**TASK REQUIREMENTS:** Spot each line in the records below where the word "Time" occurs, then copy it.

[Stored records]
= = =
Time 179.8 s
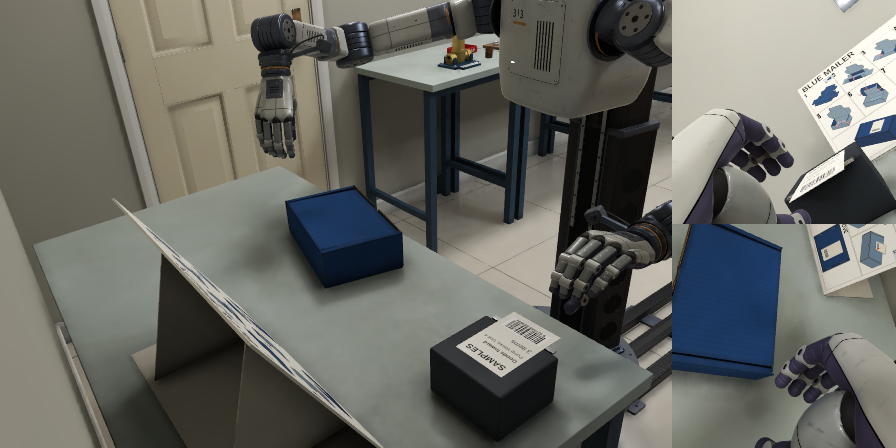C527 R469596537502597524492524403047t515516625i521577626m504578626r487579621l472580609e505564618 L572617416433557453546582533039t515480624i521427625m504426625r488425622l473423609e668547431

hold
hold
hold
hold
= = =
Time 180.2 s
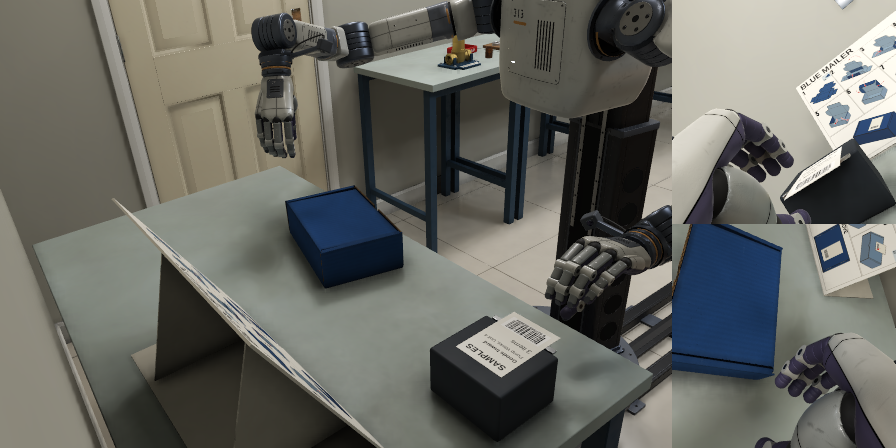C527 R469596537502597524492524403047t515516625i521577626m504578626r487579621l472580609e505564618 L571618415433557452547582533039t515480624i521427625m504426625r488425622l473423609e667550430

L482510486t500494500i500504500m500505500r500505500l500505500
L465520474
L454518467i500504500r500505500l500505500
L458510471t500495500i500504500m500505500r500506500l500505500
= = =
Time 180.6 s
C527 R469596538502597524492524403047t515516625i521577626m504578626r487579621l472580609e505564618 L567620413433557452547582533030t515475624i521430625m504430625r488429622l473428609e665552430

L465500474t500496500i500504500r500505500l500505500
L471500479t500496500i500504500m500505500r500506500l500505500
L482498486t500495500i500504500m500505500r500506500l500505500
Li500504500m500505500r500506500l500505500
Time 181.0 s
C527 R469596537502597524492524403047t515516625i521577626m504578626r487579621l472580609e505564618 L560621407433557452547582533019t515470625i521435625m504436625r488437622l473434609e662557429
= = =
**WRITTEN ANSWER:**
Time 179.8 s
Time 180.2 s
Time 180.6 s
Time 181.0 s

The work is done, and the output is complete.